The H/D value for the container used at the laboratory scale (5.3 cm x 7.9 cm) was 0.83. Therefore, to comply with this relationship, a container with a height of 9.8 cm and a diameter of 11.8 cm was used at the benchtop scale. Likewise, the volumetric scale factor presented a value close to 6.3 (parameters for equation 3: V_lab=170.5 cm³; V_benchtop=1,071.7 cm³).

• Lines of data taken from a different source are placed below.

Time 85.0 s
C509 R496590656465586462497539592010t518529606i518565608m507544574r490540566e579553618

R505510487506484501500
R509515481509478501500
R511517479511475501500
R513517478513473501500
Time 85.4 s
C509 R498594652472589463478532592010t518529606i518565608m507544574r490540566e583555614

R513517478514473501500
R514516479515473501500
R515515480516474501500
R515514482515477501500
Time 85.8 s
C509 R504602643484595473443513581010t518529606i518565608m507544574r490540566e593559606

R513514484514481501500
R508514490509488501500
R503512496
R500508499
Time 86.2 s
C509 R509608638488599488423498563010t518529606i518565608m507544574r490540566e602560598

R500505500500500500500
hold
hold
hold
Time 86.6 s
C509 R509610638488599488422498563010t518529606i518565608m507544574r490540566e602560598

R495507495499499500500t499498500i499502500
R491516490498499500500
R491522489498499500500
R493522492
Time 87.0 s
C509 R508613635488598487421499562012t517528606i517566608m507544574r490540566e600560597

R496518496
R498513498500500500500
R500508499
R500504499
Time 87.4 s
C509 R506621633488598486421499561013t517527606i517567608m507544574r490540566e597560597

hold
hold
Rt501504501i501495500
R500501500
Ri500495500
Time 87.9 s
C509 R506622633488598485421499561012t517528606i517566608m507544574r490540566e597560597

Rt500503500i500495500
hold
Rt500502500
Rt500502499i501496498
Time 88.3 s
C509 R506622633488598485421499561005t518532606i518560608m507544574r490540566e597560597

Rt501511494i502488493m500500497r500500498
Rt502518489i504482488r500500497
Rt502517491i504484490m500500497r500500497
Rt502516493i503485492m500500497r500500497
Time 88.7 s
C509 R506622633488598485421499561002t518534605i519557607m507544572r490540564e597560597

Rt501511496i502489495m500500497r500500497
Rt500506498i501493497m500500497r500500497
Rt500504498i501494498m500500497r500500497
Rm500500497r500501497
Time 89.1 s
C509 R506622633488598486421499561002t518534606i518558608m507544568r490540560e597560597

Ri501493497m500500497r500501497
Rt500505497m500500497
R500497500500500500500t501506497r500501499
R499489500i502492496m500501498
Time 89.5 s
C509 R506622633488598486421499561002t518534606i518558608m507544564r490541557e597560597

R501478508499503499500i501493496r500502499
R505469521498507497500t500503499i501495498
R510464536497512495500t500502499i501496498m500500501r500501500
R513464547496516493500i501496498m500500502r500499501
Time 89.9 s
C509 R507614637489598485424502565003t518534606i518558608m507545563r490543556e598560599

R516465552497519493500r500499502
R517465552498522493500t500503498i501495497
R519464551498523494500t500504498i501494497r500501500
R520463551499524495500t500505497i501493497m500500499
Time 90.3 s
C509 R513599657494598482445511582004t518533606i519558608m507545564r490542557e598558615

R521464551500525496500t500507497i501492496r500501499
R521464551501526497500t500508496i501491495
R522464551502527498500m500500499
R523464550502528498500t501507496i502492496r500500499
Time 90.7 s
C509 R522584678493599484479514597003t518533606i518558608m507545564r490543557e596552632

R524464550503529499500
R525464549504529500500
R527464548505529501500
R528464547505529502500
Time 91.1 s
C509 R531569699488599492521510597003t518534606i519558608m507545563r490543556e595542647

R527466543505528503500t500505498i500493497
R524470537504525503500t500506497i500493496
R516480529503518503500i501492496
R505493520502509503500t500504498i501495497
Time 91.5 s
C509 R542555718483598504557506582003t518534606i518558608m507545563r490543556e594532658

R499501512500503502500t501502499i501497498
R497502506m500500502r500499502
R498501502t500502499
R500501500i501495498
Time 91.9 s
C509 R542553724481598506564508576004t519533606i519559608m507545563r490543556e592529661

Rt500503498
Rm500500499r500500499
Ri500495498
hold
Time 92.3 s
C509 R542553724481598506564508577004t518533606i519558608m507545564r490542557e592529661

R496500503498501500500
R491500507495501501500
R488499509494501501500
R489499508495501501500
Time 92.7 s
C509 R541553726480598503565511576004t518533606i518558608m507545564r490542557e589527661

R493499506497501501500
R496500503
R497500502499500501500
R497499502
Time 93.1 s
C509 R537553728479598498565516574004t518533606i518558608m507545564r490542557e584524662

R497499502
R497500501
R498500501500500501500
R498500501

The Reynolds number was required to calculate the volumetric power input (P/V), selected as a dynamic similarity criterion. The Reynolds number for the three stages of this operation ranged between 7,000 and 8,000 (Table 2). Re values provided to calculate agitation speed at the benchtop scale and equivalency in the power number was established for the two scales, according to the methodology described by Treybal´s [¹⁶16 Treybal R. Mass Transfer Operations. 3rd ed. Brown J, Eichberg M, editors. Singapore: McGraw-Hill, Inc; 1999. 847 p.], indicating similarity in regimes. The 6.3 value of the V₂/V₁ ratio was determined from the expression given by equation (5). Agitation speed at the benchtop scale was calculated to be 1.45 m s^-1, based on an agitation speed at laboratory scale of 0.78 m s^-1.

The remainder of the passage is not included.